NO-GROWTH POLICIES IN O.C. HURT MILLENIALS
It’s easy to argue that there is no place better to live and raise a family than Orange County, California. Within an hour drive, depending on traffic, you have access to beaches, Disneyland, fine dining and some of the nation’s most prestigious shopping venues. Even in an El Niño year, the weather is still incredible and can’t be beat. For millennials, what more could we hope for?
Yet, with all this family-friendly landscape, it is ironic that Orange County has become one of the least millennial/young family-friendly housing environments in the state. California’s environmental policies have created a housing shortage unlike any other, and it’s impacting Orange County families to the extreme – driving out future generations.

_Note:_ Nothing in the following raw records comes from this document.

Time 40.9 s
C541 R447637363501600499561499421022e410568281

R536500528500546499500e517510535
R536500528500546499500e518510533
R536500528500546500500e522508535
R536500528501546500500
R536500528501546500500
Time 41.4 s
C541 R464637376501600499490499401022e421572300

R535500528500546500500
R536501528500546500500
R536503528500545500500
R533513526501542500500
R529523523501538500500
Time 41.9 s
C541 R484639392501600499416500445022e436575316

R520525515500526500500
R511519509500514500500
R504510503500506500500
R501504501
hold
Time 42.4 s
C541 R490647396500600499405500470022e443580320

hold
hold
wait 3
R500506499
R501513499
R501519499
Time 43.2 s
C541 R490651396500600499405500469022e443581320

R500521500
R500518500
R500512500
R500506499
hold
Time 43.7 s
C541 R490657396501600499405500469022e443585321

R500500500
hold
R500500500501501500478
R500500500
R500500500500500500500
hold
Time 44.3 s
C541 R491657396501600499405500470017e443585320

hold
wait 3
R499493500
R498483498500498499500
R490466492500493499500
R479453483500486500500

Environmental laws such as the California Environmental Quality Act, in addition to the resulting lawsuits, largely are to blame. But, here in Orange County, there has been a substantive increase in no-growth initiatives and policies enacted by local governments and championed by some elected officials – including Buena Park’s Measure A and an upcoming anti-development measure in Costa Mesa.

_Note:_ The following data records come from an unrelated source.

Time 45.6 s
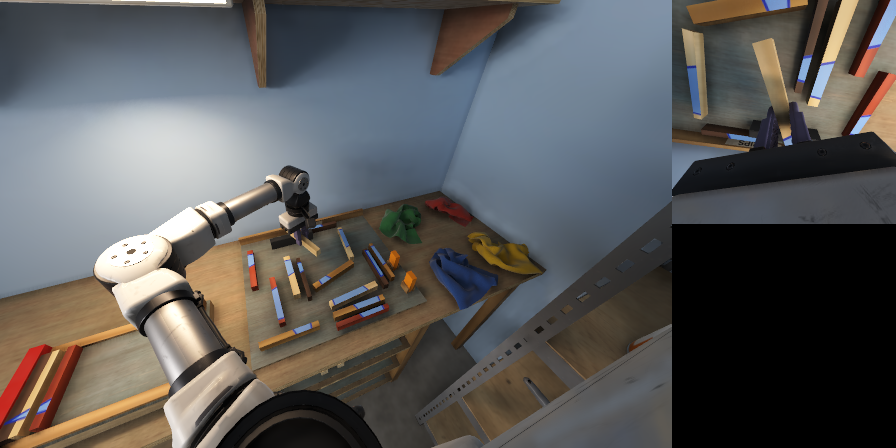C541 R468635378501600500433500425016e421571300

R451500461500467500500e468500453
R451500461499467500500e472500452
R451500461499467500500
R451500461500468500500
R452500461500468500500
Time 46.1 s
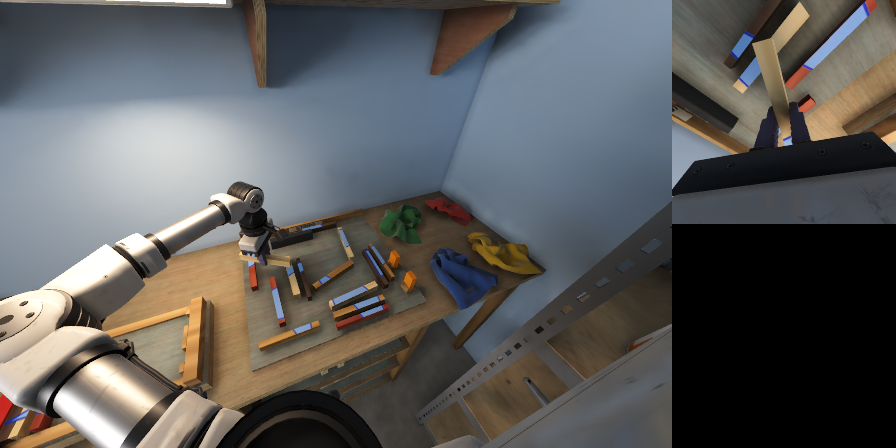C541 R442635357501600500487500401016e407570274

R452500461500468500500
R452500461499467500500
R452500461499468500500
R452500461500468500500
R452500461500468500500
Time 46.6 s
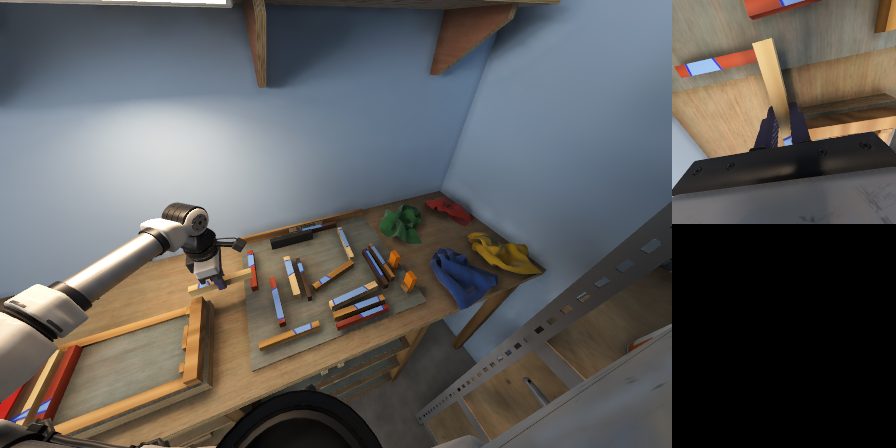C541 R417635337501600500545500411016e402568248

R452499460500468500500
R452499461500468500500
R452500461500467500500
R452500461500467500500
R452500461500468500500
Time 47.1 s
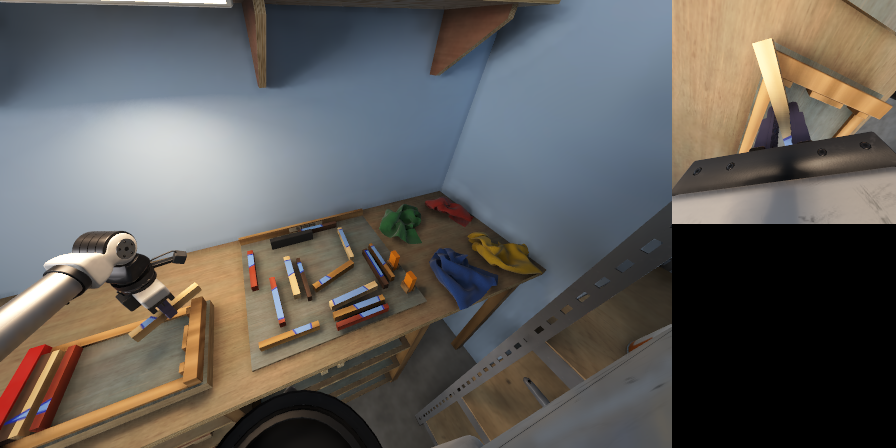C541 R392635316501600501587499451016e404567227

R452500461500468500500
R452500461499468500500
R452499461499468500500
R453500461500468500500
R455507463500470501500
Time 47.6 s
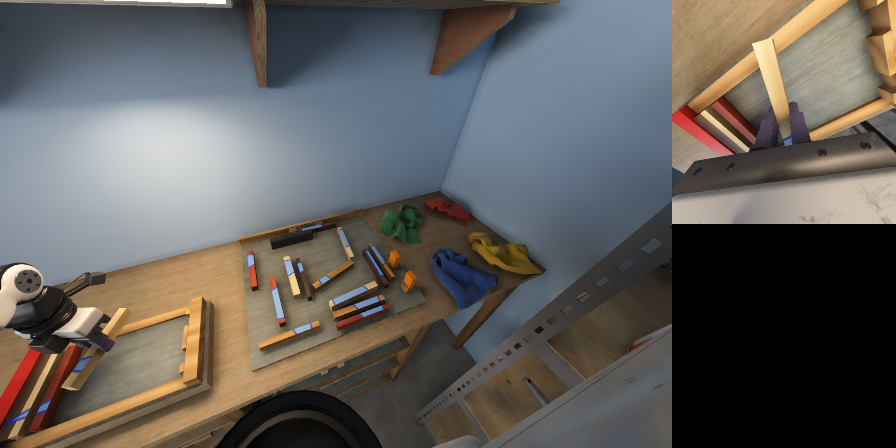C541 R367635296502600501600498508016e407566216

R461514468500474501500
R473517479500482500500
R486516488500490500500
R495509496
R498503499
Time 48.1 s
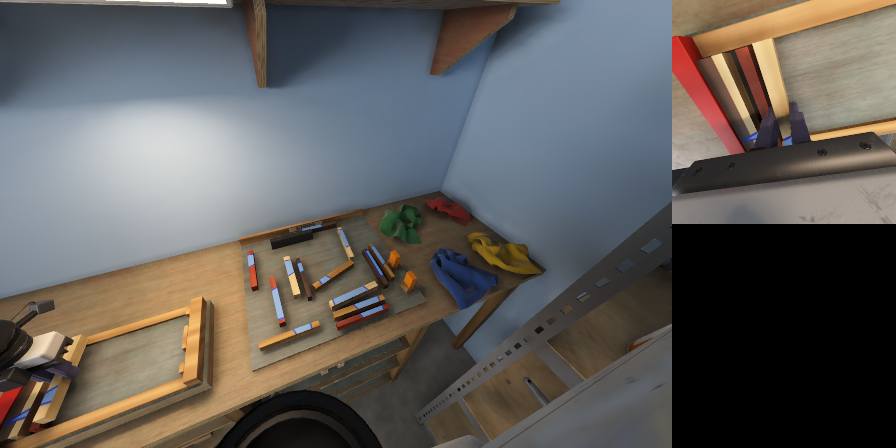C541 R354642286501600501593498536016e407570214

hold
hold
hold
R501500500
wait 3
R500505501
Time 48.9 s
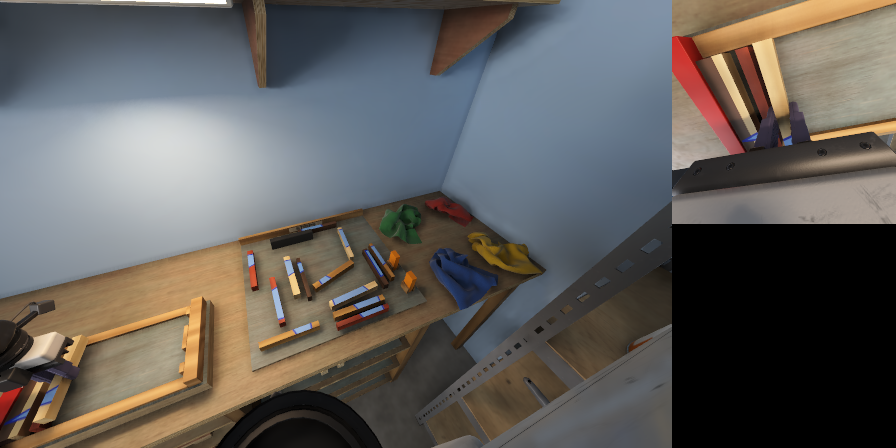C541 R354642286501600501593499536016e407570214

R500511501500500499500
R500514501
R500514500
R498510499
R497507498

The housing market is not immune to market forces. Supply and demand is a big indicator in determining average rents and prices.
In 2015, the Register reported that the average rent for an apartment in Orange County was $1,848 a month. It also reported that the median home price in Orange County was $629,500 – a sum that would easily buy two homes in another state.

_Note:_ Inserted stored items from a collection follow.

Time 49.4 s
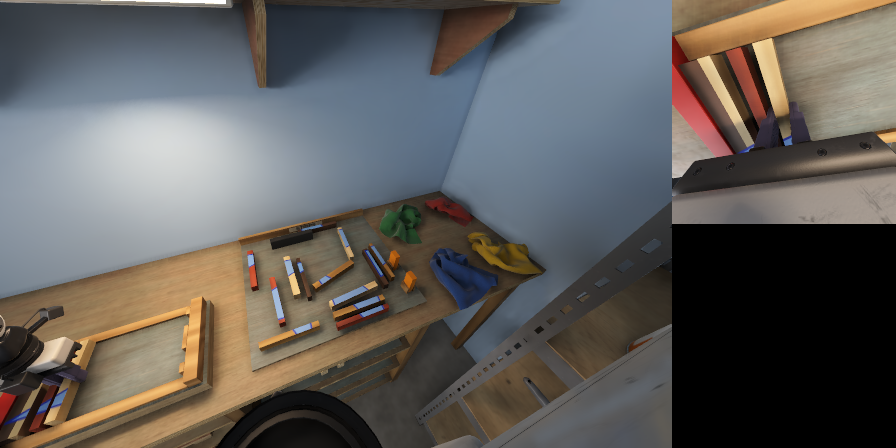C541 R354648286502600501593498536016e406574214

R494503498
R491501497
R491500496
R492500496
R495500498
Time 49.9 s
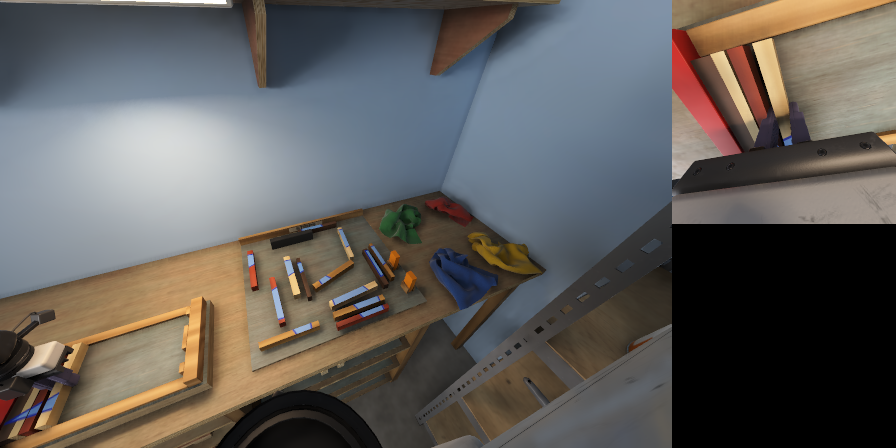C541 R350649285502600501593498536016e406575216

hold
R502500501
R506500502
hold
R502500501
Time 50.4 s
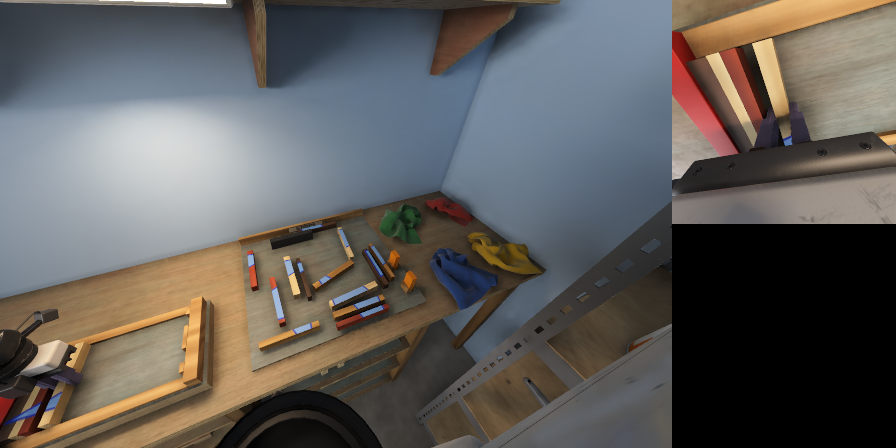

Consider that, per the wealth gap calculator at Fusion, the average millennial in the United States makes $27,800. If you contrast this with average rents of $1,848, a millennial would be dedicating nearly 100 percent of their income, after taxes, to rent if they were to try and afford an apartment in Orange County without roommates.
The free market has been stifled, and the result is a severe shortage in housing stock. The 2015 Orange County Business Council Workforce Housing Scorecard placed the housing stock shortage between 50,000 to 62,000 units currently and growing to upwards of 100,000 units by 2040.
No-growth policies can take a number of forms, including voter initiatives and city planning commission or city council denials of moderate to high-density housing.
To be clear, local jurisdictions should have the ability to ensure that new development fits the needs and style of the local community. However, denying construction of or requiring a public vote on moderate to high density housing development, simply because it is density housing growth, is a disservice to the residents of Orange County, and especially young adults and families that would like to be residents of the county and live close to work.
Without an increase in housing supply in Orange County, the millennial generation – especially young families – will be faced with one of four options: 1) move back in with their parents; 2) delay marriage and kids while continuing the college life style by rooming with two or three of their friends; 3) “drive until they qualify” – meaning homes that are 75-plus miles away, and commuting daily to work here in Orange County; 4) move out of California.
2016 is not only a crucial federal election year, but it is a crucial election year for local governments in Orange County. Millennial residents should take notice of local candidates who take no-growth stances in their city council races.
If no-growth policies and initiatives continue throughout Orange County, not only will the millennial dream of home ownership be gone, but the dream of living in Orange County will start to slip away too.
David Mansdoerfer, a millennial, is chairman of the Mission Viejo Planning and Transportation Commission.